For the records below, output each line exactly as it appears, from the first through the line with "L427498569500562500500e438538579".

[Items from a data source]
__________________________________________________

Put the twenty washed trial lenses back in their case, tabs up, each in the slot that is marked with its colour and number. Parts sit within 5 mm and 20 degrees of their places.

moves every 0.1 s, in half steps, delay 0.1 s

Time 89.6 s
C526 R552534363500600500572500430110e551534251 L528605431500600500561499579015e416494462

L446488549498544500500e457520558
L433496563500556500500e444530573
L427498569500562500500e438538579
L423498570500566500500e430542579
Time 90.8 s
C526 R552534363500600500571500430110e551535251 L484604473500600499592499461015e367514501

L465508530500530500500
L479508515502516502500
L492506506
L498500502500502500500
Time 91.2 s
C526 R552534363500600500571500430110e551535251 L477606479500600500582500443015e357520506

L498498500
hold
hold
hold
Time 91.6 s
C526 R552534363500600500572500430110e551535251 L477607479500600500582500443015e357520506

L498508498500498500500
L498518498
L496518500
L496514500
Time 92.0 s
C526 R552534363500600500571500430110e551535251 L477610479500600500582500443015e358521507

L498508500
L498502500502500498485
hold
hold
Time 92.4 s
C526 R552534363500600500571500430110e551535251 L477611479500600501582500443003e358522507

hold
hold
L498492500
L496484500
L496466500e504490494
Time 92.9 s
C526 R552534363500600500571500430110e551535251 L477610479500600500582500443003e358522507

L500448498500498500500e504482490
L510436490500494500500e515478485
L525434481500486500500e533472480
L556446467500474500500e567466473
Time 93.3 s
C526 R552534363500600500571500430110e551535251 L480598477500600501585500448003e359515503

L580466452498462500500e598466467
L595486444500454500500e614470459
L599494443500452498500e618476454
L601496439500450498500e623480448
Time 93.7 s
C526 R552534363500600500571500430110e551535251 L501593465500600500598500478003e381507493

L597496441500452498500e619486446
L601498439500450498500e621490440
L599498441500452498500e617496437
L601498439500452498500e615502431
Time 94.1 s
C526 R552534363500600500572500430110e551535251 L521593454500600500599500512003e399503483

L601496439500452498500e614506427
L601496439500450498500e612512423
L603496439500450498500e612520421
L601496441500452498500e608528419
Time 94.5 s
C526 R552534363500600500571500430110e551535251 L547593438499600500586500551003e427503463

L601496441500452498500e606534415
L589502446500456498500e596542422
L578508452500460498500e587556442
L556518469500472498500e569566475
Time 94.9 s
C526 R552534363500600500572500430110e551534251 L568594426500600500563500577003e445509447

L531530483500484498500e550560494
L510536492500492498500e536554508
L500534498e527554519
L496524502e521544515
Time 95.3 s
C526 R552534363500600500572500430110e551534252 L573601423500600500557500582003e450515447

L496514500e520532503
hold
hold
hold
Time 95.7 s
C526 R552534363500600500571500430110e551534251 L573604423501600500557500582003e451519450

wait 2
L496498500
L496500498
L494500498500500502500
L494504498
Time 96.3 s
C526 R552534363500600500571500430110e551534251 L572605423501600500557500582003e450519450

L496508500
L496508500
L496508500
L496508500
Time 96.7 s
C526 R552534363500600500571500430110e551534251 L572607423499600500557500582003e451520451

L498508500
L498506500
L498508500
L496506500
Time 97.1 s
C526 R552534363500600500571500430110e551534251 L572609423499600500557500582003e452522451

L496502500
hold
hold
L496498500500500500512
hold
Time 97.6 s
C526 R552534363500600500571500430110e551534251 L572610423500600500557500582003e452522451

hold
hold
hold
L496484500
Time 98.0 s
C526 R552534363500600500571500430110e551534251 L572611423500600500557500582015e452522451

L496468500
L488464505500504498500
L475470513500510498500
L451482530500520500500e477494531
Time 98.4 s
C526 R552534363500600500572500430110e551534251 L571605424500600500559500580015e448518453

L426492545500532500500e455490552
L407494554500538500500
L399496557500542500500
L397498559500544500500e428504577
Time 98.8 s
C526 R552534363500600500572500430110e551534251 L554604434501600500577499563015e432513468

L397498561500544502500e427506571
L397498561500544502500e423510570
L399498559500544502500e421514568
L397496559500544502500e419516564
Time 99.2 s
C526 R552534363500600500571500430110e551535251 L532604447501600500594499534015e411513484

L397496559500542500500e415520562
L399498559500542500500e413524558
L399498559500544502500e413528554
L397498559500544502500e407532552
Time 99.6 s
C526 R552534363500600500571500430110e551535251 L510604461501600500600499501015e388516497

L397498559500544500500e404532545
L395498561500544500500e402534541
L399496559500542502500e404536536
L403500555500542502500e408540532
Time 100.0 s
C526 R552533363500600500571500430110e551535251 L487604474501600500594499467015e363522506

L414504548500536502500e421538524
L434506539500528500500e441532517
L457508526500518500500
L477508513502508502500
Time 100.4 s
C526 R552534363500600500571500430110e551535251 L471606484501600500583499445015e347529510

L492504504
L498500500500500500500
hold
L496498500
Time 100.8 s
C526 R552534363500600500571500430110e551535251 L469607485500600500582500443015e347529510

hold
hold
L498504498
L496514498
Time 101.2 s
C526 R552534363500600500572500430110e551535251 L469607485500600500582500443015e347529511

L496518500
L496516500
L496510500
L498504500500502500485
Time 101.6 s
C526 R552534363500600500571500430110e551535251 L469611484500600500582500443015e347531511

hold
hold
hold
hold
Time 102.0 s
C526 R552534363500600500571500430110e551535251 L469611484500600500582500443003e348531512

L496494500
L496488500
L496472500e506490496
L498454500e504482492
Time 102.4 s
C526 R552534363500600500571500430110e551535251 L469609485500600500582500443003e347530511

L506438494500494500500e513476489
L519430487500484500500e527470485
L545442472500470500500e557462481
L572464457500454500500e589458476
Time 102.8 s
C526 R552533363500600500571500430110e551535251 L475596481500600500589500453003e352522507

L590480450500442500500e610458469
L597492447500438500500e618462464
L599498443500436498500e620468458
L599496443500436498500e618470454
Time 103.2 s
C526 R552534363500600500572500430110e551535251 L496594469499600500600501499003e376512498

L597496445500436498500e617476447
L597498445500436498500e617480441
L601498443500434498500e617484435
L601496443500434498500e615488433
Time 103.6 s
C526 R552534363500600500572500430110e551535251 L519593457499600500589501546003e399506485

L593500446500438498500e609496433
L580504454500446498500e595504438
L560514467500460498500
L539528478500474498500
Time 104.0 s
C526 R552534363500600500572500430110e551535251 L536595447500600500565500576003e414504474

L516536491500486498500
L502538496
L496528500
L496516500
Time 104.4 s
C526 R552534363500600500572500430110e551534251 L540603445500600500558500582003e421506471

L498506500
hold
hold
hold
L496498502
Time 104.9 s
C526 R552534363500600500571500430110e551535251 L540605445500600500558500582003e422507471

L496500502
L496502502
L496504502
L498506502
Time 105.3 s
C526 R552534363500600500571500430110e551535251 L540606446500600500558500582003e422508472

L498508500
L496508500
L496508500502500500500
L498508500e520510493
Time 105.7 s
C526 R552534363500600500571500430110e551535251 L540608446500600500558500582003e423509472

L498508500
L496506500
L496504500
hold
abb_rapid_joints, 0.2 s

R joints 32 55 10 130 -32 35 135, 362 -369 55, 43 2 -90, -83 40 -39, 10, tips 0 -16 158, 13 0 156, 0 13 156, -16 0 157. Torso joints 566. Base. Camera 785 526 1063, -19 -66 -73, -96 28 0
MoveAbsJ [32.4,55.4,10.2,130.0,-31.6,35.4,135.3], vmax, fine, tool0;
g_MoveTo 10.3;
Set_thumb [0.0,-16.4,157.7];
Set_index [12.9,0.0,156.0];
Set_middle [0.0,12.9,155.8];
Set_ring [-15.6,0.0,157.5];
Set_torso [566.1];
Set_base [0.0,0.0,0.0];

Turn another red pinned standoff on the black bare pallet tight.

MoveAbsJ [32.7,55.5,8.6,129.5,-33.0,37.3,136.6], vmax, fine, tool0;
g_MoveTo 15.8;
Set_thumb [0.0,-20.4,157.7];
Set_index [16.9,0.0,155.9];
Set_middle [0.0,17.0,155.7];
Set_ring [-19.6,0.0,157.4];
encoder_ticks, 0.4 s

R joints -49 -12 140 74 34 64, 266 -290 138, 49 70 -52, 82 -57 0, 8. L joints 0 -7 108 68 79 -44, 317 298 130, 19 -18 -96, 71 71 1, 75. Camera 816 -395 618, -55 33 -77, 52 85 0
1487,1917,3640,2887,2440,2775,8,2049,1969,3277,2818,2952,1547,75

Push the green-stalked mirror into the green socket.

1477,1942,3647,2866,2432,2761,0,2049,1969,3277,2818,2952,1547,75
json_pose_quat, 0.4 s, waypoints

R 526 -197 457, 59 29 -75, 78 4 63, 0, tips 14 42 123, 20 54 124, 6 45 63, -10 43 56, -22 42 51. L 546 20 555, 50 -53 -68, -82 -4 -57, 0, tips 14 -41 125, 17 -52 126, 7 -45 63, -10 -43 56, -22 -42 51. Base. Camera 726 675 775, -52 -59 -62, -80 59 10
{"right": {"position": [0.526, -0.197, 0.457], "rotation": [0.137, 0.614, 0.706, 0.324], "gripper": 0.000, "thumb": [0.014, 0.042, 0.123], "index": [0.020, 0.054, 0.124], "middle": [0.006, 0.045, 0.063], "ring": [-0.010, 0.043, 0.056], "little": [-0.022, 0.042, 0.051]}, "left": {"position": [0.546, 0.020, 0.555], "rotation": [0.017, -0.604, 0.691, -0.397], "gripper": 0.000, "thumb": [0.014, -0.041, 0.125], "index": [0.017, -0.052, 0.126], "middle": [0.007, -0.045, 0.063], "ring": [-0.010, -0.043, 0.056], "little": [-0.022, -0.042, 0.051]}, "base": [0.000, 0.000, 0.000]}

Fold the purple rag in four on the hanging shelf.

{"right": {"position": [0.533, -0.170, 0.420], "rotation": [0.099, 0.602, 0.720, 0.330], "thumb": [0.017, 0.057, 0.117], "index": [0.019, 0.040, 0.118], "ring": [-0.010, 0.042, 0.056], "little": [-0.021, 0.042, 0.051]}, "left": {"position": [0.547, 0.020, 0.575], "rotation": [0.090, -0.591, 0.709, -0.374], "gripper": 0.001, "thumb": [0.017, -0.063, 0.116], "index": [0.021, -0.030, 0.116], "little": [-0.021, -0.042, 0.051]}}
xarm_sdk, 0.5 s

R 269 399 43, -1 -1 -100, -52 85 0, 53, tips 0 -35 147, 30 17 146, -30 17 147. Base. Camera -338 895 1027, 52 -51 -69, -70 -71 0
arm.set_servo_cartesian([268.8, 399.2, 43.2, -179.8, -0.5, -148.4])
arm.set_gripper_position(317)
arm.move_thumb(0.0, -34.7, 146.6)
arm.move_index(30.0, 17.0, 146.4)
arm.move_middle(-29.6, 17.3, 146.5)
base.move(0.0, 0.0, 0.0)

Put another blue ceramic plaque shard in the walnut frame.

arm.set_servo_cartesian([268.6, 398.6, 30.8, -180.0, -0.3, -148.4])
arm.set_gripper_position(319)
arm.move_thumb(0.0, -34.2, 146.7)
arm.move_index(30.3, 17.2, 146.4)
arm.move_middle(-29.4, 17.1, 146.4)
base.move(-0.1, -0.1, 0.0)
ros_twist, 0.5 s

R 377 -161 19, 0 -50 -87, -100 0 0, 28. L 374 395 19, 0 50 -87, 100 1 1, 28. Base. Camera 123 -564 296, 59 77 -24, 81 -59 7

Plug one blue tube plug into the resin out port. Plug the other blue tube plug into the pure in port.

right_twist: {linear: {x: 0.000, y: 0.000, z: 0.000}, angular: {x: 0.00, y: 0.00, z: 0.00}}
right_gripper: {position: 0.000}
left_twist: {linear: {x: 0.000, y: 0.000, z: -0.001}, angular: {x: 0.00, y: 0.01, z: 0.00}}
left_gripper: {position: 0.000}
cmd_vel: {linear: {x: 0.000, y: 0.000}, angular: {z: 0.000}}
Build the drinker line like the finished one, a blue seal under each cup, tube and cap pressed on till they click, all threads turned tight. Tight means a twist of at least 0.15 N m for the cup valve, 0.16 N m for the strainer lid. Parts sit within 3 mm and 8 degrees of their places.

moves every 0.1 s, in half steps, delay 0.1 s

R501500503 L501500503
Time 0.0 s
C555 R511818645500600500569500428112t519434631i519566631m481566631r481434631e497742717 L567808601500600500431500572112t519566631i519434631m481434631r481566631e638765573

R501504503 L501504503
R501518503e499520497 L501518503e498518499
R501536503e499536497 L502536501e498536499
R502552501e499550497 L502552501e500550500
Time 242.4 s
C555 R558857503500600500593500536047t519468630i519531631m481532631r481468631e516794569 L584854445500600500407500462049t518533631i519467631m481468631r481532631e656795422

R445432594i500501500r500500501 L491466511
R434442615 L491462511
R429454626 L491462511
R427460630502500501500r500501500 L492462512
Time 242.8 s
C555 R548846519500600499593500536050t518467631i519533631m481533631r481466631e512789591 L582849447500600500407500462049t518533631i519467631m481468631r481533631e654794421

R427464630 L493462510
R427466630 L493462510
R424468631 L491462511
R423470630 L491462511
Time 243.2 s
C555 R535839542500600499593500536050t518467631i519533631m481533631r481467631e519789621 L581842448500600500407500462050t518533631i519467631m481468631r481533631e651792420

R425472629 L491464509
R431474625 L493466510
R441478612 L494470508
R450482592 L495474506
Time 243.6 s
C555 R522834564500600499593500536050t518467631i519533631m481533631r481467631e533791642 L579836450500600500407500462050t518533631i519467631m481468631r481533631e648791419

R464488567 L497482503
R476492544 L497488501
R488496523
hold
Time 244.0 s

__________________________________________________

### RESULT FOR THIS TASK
Put the twenty washed trial lenses back in their case, tabs up, each in the slot that is marked with its colour and number. Parts sit within 5 mm and 20 degrees of their places.

moves every 0.1 s, in half steps, delay 0.1 s

Time 89.6 s
C526 R552534363500600500572500430110e551534251 L528605431500600500561499579015e416494462

L446488549498544500500e457520558
L433496563500556500500e444530573
L427498569500562500500e438538579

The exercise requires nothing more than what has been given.